The Coriolis effect isn’t actually a physical force, but rather “just the ground moving at a different speed than an object in the air,” as National Geographic goes on to explain. With the Earth rotating as the object flies above it, it appears to move in relation to the ground.
Coriolis Effect Video
Coriolis Effect: The Science of Straight Shooting
How the Coriolis effect would influence a bullet traveling from the North Pole.
Coriolis Effect Sniper Shots
For example, the Coriolis effect influences the path of bullets. Snipers, whether in the military or hunting, have to consider it when firing their rifle long distances. When it comes to one hundred yards, there is not much affecting the bullet. However, if the shooter were one thousand yards from the target, the Coriolis effect (among other factors) would influence where the bullet lands.
Let’s say the person stood at the North Pole and shot their rifle. The bullet would lean toward the right from the shooter’s perspective. The opposite would occur at the South Pole: the bullet would lean toward the left.
Consequently, someone shooting at a distant target in the Northern Hemisphere may want to aim slightly to the left, and someone shooting at a distant target in the Southern Hemisphere may want to aim slightly to the right. Of course, factors such as the wind come into play as well.
Aiming Aircrafts and Satellites with the Coriolis Effect
The practical implications of the Coriolis effect are particularly clear when examining satellites. Just last December, a space transport company called SpaceX revealed that it wants to make a precise landing on an ocean platform. An article on its official website explains that the project only has a 50 percent chance of succeeding due to how difficult it is to factor in all the variables involved.
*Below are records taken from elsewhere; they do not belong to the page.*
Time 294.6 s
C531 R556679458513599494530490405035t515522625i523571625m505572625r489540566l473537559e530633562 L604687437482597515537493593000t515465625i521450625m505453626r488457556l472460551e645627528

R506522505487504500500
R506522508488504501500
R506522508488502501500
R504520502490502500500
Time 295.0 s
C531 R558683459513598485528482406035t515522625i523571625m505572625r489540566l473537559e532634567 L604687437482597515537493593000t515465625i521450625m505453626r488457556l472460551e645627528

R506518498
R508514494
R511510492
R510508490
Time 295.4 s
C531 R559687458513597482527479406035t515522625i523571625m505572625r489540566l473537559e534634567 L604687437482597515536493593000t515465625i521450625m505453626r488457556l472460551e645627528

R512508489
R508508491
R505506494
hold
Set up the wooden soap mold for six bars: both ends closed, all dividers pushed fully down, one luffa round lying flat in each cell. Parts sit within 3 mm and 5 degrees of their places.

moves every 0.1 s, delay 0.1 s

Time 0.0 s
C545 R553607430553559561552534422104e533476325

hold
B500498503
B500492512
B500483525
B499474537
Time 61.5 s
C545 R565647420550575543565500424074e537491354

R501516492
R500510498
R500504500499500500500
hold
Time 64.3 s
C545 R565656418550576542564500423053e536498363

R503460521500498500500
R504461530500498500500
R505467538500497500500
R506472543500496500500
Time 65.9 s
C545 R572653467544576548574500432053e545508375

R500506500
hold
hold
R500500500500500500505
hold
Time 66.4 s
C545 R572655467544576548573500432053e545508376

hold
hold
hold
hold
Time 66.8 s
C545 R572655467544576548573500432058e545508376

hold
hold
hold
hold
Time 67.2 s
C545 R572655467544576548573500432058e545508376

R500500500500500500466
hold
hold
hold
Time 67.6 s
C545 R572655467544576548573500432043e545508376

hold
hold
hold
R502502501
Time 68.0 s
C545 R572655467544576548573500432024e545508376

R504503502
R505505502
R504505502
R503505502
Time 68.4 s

As you can assume, the Coriolis effect is one of those variables. It plays a major part in aircraft and spacecraft launching or landing. If an object is launched in the Northern Hemisphere, it will deviate to the west and if launched in the Southern Hemisphere, to the east. As SpaceFlight.esa.int explains, this is in part because the object is lagging behind Earth’s rotation after it leaves the ground—just like a bullet leaving a rifle. And, of course, in the case of a landing, the Earth’s rotation and gravitational pull have to be taken into account.
Whether or not SpaceX is successful in its landing, the data gathered will be very helpful in the future. The company announced that it has a dozen launches planned for the next year.
These are just a few things involved with the Coriolis effect. Even airplanes are affected and need to take it into account, or they will end up in another city entirely as the Earth rotates beneath them. But even if you’re not a pilot or a scientist, you can at least bring up the Coriolis effect in conversation and sound smart.